A quick update from our Director of Evidence and Data, Robert Sobyra following the Building Forecasting Conference….
Last week’s instalment in BIS Shrapnel’s long-running Building Forecasting Conference offered some of the sharpest thinking in our industry. Here are the insights for Queensland’s construction workforce:
The headline story was about an imminent oversupply of housing stock in Queensland, driven by keen investor interest in high-density residential over the last few years (see chart below). Work will slow down in a year or two as developers clear their backlog rather than build anew.

Talk of a collapse in engineering construction was no surprise. We know the miners have stopped building and started producing (see chart below). The drop so far is just the beginning; most of the shock to growth is yet to be felt.

It was encouraging to hear talk of a softer landing from the mining wind-down than might have been expected.
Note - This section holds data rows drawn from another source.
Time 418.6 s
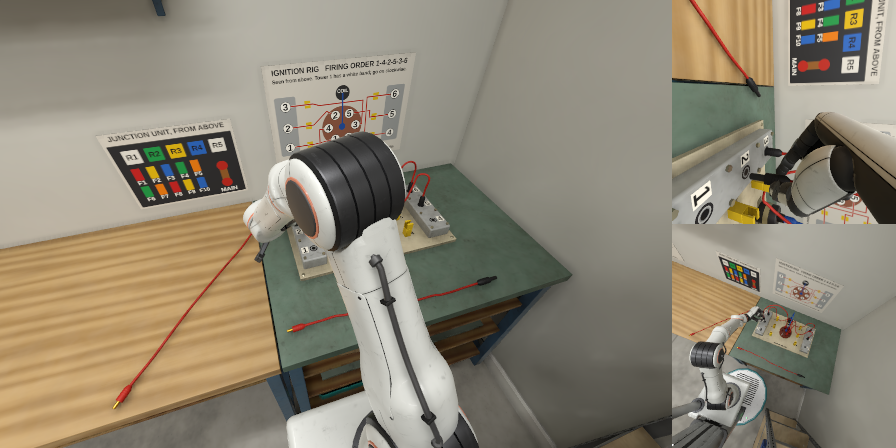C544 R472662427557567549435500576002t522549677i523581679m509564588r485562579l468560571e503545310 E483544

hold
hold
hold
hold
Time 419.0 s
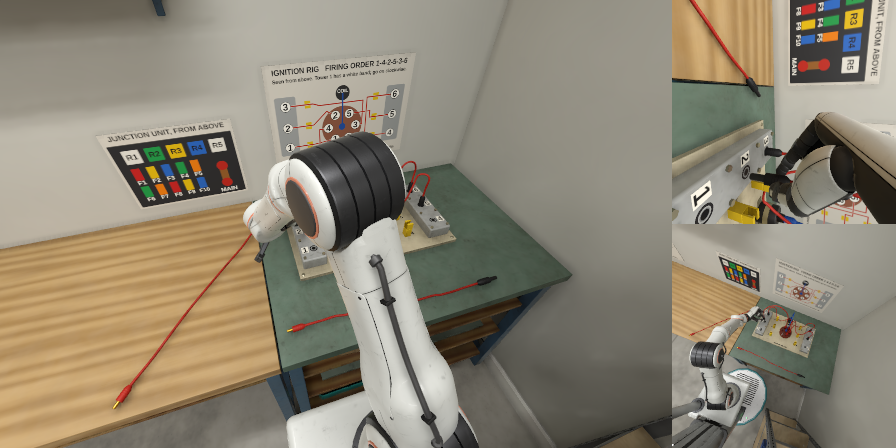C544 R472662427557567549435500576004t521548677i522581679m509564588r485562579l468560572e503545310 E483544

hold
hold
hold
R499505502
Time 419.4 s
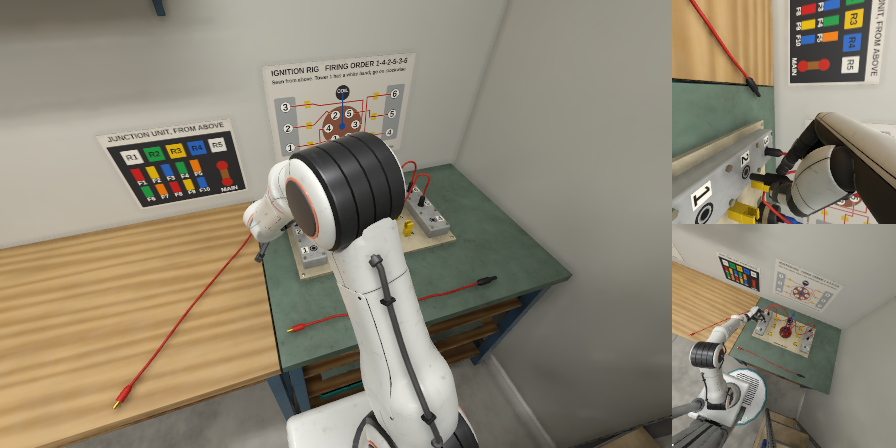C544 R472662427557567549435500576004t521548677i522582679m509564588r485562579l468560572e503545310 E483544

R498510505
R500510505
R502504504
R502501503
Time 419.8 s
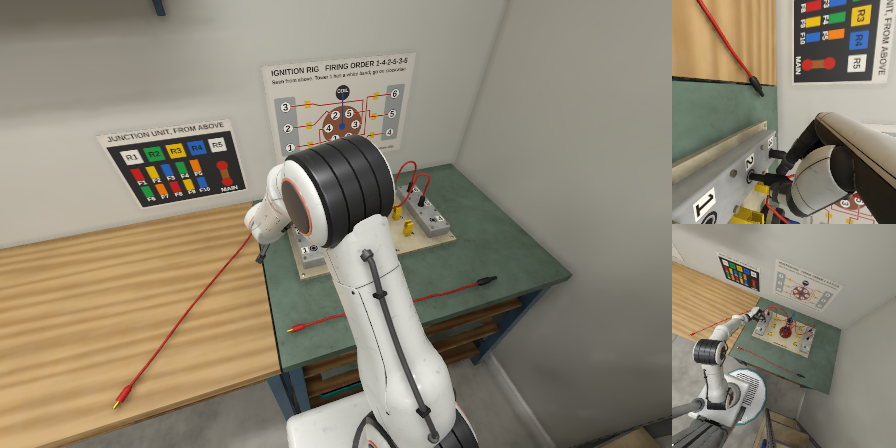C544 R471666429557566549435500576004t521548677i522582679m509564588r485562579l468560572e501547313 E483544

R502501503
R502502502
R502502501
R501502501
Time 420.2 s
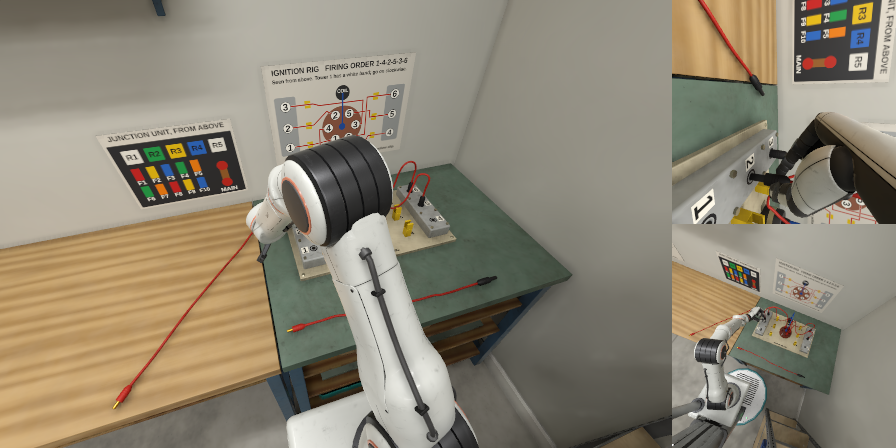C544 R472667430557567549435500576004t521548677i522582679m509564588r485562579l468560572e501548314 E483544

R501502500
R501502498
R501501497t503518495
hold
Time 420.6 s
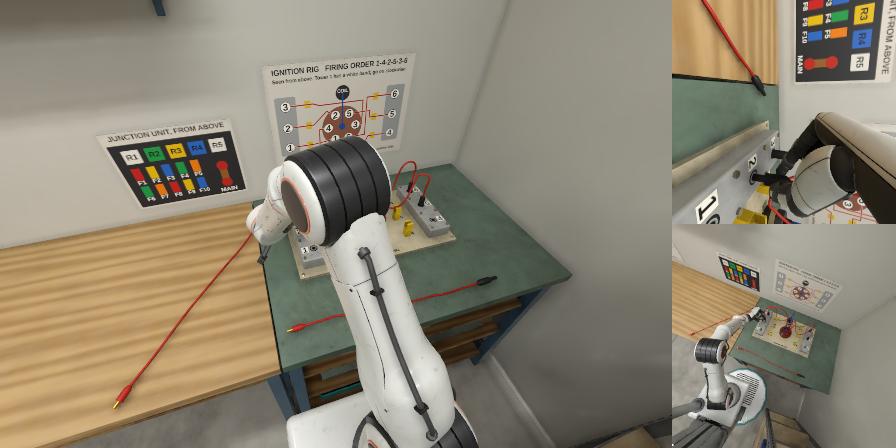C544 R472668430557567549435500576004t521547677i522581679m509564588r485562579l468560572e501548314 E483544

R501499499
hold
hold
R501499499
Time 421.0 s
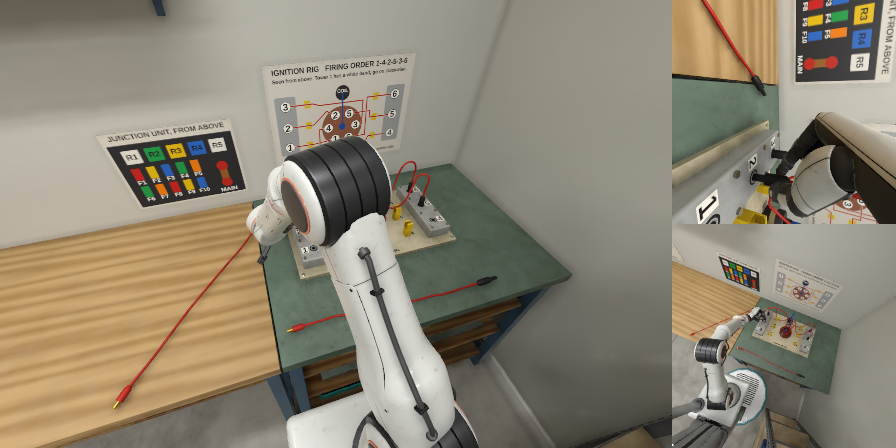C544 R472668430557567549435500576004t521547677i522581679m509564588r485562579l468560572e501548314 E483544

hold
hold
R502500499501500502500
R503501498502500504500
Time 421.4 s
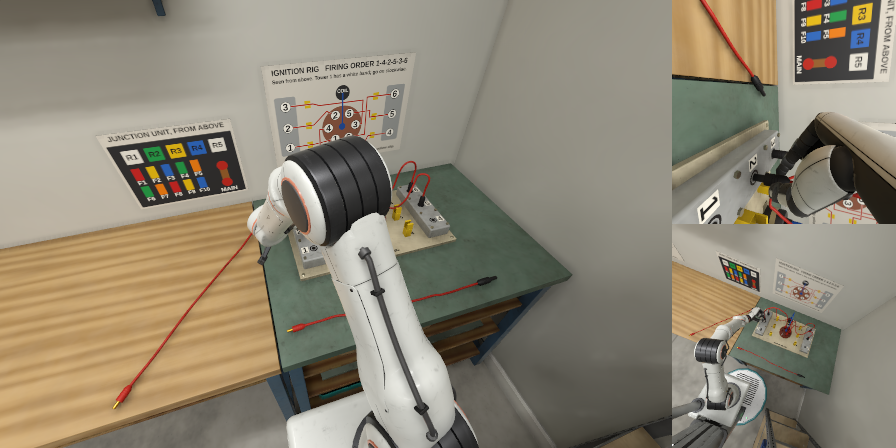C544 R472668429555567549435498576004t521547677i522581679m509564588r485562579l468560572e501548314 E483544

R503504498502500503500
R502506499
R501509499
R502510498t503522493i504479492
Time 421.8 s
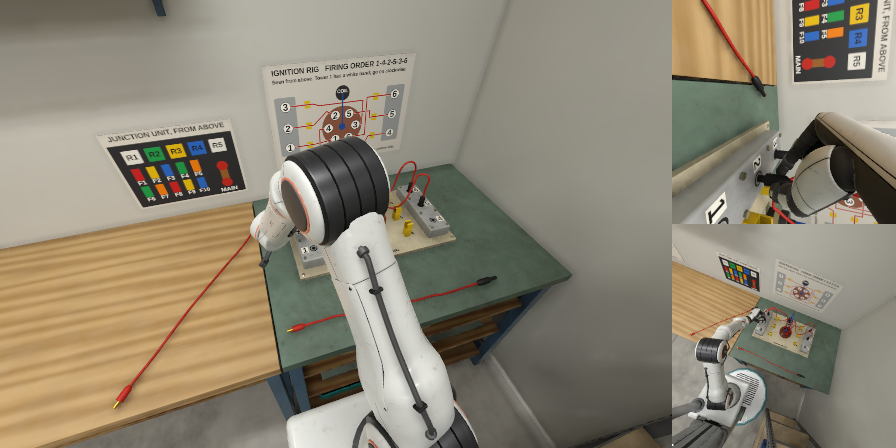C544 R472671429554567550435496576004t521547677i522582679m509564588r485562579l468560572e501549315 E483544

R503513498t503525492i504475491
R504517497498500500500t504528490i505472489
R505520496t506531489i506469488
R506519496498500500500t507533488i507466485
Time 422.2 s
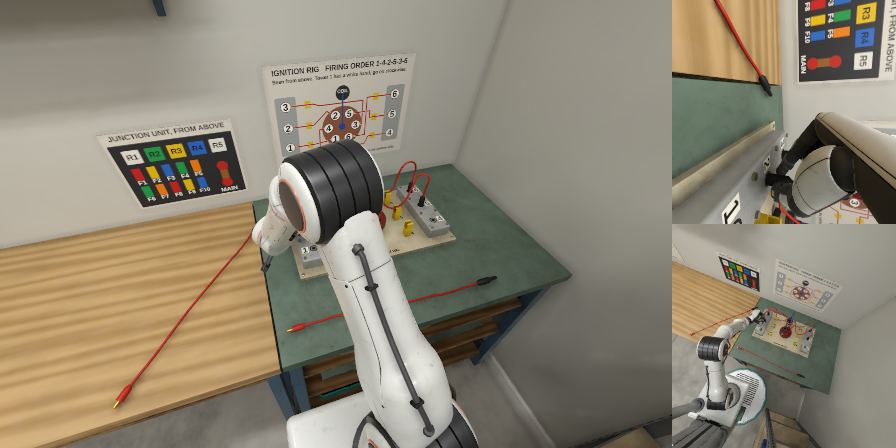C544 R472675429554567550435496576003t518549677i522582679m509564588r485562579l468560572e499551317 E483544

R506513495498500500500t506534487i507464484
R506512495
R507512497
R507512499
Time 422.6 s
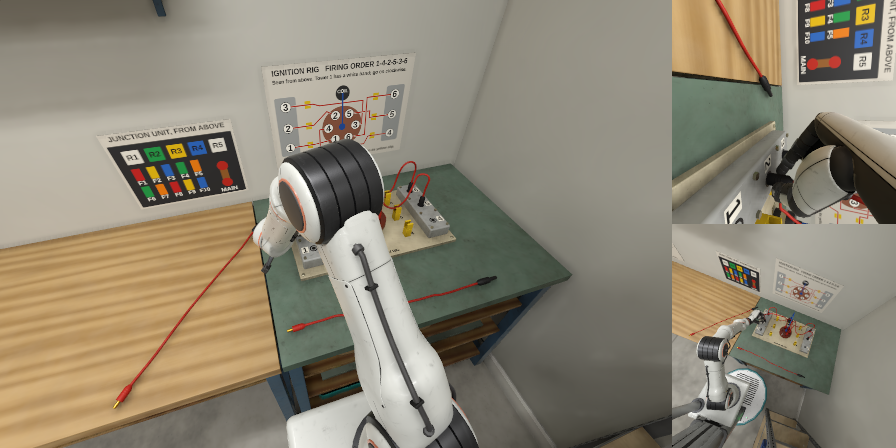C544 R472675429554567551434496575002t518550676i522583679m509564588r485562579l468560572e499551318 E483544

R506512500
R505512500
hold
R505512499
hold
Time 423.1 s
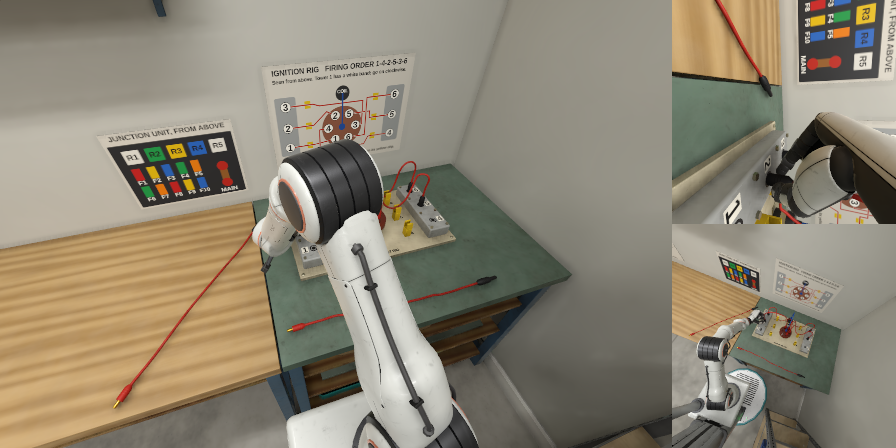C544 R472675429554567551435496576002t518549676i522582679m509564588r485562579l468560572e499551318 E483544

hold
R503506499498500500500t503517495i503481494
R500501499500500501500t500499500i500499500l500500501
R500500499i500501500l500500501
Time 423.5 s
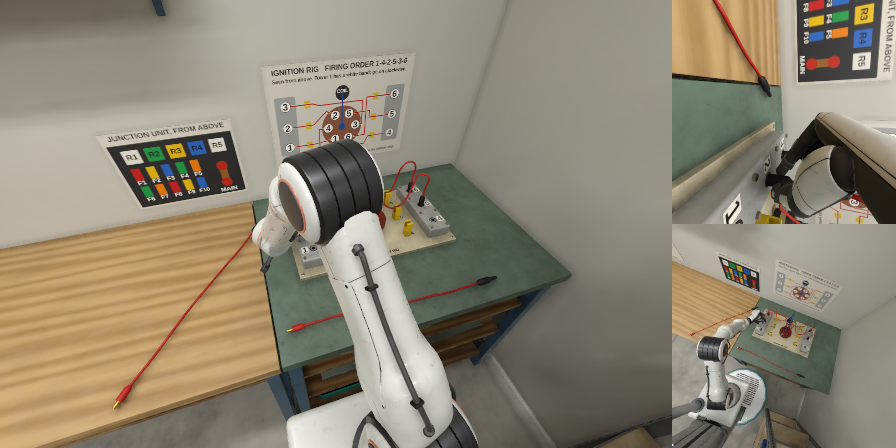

NIEIR took the same view in its latest forecast, which foresees a floor on engineering construction in Queensland.
More positively, the healthy decline of the Aussie dollar will underwrite a strong recovery for industries that did it tough during the mining boom; especially tourism and education. Terrific short-to-medium term prospects for trade-exposed industries.
There is talk that construction workers in Queensland’s tourist hotspots will be well rewarded over the next decade. Our decaying tourism infrastructure is in desperate need of a touch-up, and demand, especially from China, is exploding (see chart below). Profits will soon follow, and then the work will begin.

Thanks to BIS Shrapnel for another great series of conferences. We highly recommend these half-day briefings for anyone involved in short-to-medium term strategic planning.